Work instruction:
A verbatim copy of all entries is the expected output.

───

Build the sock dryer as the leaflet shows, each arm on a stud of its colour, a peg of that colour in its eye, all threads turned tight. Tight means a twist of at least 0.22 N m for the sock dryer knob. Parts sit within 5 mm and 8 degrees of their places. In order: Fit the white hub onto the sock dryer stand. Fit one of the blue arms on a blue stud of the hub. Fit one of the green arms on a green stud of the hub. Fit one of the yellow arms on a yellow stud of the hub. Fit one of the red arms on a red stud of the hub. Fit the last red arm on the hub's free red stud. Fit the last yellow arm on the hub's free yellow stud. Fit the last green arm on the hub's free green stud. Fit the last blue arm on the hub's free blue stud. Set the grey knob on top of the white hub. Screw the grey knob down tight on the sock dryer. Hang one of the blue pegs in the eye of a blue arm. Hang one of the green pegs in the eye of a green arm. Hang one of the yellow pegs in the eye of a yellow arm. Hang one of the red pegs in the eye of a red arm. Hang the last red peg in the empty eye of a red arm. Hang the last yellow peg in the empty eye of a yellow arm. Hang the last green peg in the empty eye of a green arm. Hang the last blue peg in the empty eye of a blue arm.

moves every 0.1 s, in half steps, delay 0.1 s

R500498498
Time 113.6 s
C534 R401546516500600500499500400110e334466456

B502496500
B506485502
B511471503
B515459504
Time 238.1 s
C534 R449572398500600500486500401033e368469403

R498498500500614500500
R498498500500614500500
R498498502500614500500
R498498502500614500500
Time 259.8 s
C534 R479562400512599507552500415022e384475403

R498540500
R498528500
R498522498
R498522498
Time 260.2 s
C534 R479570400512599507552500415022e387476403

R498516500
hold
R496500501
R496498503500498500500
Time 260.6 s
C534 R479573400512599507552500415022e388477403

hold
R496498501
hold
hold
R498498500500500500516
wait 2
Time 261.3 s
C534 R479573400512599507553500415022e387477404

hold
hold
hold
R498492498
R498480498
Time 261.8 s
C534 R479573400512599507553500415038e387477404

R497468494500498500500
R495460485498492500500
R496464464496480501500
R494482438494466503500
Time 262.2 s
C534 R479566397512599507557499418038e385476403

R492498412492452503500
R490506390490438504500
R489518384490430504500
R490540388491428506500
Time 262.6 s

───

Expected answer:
Build the sock dryer as the leaflet shows, each arm on a stud of its colour, a peg of that colour in its eye, all threads turned tight. Tight means a twist of at least 0.22 N m for the sock dryer knob. Parts sit within 5 mm and 8 degrees of their places. In order: Fit the white hub onto the sock dryer stand. Fit one of the blue arms on a blue stud of the hub. Fit one of the green arms on a green stud of the hub. Fit one of the yellow arms on a yellow stud of the hub. Fit one of the red arms on a red stud of the hub. Fit the last red arm on the hub's free red stud. Fit the last yellow arm on the hub's free yellow stud. Fit the last green arm on the hub's free green stud. Fit the last blue arm on the hub's free blue stud. Set the grey knob on top of the white hub. Screw the grey knob down tight on the sock dryer. Hang one of the blue pegs in the eye of a blue arm. Hang one of the green pegs in the eye of a green arm. Hang one of the yellow pegs in the eye of a yellow arm. Hang one of the red pegs in the eye of a red arm. Hang the last red peg in the empty eye of a red arm. Hang the last yellow peg in the empty eye of a yellow arm. Hang the last green peg in the empty eye of a green arm. Hang the last blue peg in the empty eye of a blue arm.

moves every 0.1 s, in half steps, delay 0.1 s

R500498498
Time 113.6 s
C534 R401546516500600500499500400110e334466456

B502496500
B506485502
B511471503
B515459504
Time 238.1 s
C534 R449572398500600500486500401033e368469403

R498498500500614500500
R498498500500614500500
R498498502500614500500
R498498502500614500500
Time 259.8 s
C534 R479562400512599507552500415022e384475403

R498540500
R498528500
R498522498
R498522498
Time 260.2 s
C534 R479570400512599507552500415022e387476403

R498516500
hold
R496500501
R496498503500498500500
Time 260.6 s
C534 R479573400512599507552500415022e388477403

hold
R496498501
hold
hold
R498498500500500500516
wait 2
Time 261.3 s
C534 R479573400512599507553500415022e387477404

hold
hold
hold
R498492498
R498480498
Time 261.8 s
C534 R479573400512599507553500415038e387477404

R497468494500498500500
R495460485498492500500
R496464464496480501500
R494482438494466503500
Time 262.2 s
C534 R479566397512599507557499418038e385476403

R492498412492452503500
R490506390490438504500
R489518384490430504500
R490540388491428506500
Time 262.6 s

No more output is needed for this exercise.